In Richard Williams’ animated version, Scrooge’s nephew is introduced with the tinkling of the bell over the front door and a flurry of wind that scatters Scrooge’s papers. He intrudes on what till now has been a soundless scene except for the ticking of a wall clock and the scratching of quills on paper. His intrusiveness is further emphasized by the animators’ having him lean in close to the camera – his face filling the screen – as he questions his uncle’s calling Christmas a humbug.
At first I thought this might just be the animators’ showing off a bit – the shot is rather fancy and highlights the smoothness of the character’s movement as well as the detail in his face – but when we cut to both the nephew and Scrooge in the same shot, the nephew’s face is still very close to Scrooge’s.
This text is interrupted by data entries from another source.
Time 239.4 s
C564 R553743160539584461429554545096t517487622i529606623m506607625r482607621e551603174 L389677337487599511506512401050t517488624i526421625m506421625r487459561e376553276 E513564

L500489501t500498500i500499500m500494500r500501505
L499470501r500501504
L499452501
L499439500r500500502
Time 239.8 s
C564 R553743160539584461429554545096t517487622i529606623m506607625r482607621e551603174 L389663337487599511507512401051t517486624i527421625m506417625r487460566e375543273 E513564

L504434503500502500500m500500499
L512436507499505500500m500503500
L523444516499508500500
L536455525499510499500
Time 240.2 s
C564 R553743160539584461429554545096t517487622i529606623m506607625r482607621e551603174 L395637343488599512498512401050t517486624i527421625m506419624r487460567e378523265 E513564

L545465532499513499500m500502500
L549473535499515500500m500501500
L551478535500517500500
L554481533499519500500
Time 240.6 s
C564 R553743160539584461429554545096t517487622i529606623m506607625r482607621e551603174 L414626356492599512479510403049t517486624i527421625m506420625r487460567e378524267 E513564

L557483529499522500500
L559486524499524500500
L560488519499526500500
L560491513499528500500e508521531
The nephew is friendly, but not overly jolly. That’s a weakness in the animation. Though the characters are well-designed, they’re not very well-animated. Their expressions don’t change much and while their movements look natural, they’re far too slow. That gives the conversation the feeling of sort of just going through the motions. Which is perhaps what the nephew’s doing. He doesn’t seem to really want Scrooge to come to dinner; he’s performing an obligation as a family-member. Is he purposely being invasive too in hopes that that’ll discourage Scrooge from accepting?
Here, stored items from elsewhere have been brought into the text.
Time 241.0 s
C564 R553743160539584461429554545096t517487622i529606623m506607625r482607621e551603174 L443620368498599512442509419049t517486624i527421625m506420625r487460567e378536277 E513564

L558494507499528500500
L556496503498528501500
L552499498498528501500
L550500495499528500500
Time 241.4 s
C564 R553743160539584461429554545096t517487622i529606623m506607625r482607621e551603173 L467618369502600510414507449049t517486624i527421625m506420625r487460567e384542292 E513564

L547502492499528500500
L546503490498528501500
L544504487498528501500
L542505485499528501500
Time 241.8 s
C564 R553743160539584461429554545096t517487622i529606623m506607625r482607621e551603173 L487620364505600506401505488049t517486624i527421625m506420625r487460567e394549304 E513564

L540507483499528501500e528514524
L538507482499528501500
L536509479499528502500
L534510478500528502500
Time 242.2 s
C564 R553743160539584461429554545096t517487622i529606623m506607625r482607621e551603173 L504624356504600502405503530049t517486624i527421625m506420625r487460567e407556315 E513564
Unfortunately, Scrooge also seems to be just performing his duty as a character in the story. He recites his lines about boiling celebrants in their own pudding, but he stammers his way through them without seeming to mean them. There’s no juice in him.
Cratchit is all but absent from the scene except for a reaction shot to… well, it’s hard to tell what he’s reacting to because the cartoon cuts to him at “every idiot” and cuts away again at “Merry Christmas on his lips,” well before the mentions of boiling pudding and holly stakes. It’s like Cratchit’s cued in on the word “idiot,” but it’s equally difficult to tell what he’s thinking about it. He looks surprised and a little mortified. Does he think Scrooge means him? So what if he does?
In the interest of time, Williams cuts the nephew’s big speech and any mention of the wife. So there’s no applause from Cratchit and no apparent reason for Scrooge’s refusal to come to dinner other than his not liking Christmas. Partly because of this; partly due to the limitations in the characters’ acting, Scrooge doesn’t seem to dislike his nephew so much as simply disagree with him on this particular issue.
His first couple of Good Afternoons are even pretty laid back. He doesn’t get really cranky until Cratchit opens the door for the nephew and the two exchange Merry Christmases. Is Scrooge less tolerant of his clerk’s celebrating than he is of his nephew’s? It’s impossible to tell yet because we’ve had so little interaction between Scrooge and Cratchit.